Estamos mejor que antes?

Por Carlos Luis Baron miércoles 30 de mayo, 2012

En el vocablo dominicano hay expresiones muy interesantes. Ejemplo de esto son los dichos: Dime con quién andas y te diré quién eres. Dime de qué te alardeas y te diré que te hace falta… entre otros.

Esto no son simple términos que embellecen la Gramática; también pueden ser el reflejo de una realidad, si lo vemos con detenimiento.

La percepción, es la convicción que nos hace ver y entender dentro de nuestro subconsciente una realidad, sin embargo, esa realidad no siempre puede ser cierta, y más cuando ha sido creada en base a estrategias engañosas, con algún interés en particular.

En Derecho hay una frase muy conocida también: Una mentira repetida puede convertirse en verdad. El presidente Fernández también hizo suya una frase con bastante lógica E’palante que vamos!!

Partiendo de la lógica esto es real, puesto que de los seres vivos en el planeta Tierra, sólo al camarón se le conoce con la característica de nadar hacia atrás.
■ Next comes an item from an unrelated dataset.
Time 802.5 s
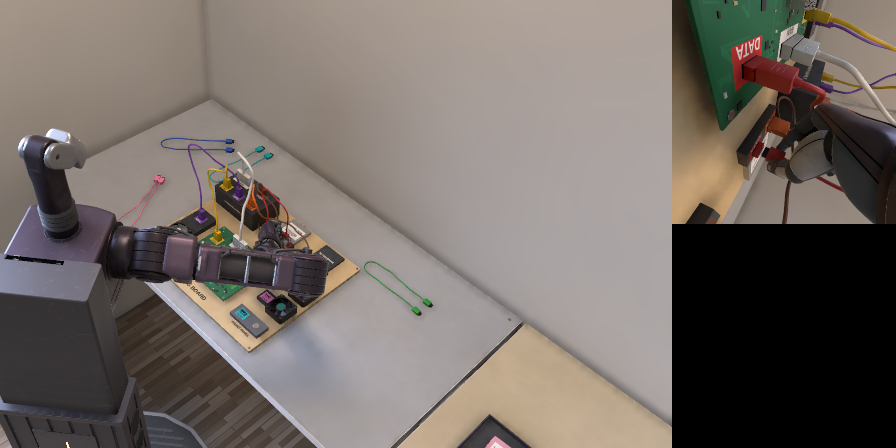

En tal sentido, siempre vamos a ir hacia delante, aunque no contemos con agua potable, que estemos por debajo de los niveles de pobreza o que nuestra residencia esté a la espera de una llovizna para ser derribada por un riachuelo, por lo que tendremos que continuar adelante a pesar de ello.

Un informe emanado del Fondo Monetario Internacional, revela que los niveles de pobreza en la República Dominicana para el 2000 eran de 38 porciento y que para el 2007 era de 48 porciento, lo que refleja un vertiginoso crecimientos de un 11.5 por ciento en dicha comparación.

Sin embargo, la percepción con que las autoridades y la mayoría de los medios de comunicación han enfocado, es que estamos mejor hoy día que antes, que hemos avanzado.

Uno de las elementos que han provocado ésta imagen es la compra de periodistas y medios de comunicación y en muchas oportunidades la censura por parte de directores inversionistas de los medios con intereses marcados en ellos.

Obviamente, la calidad, veracidad de la opinión que en vez de ser pública se ha convertido en opinión publicada, convirtiendo muchas mentiras en verdad en complicidad con el Estado, haciéndonos ver del color que los actores les interesa que veamos, no el color original de la cosas.

La gran pregunta a hacernos es y usted, está mejor en la actualidad.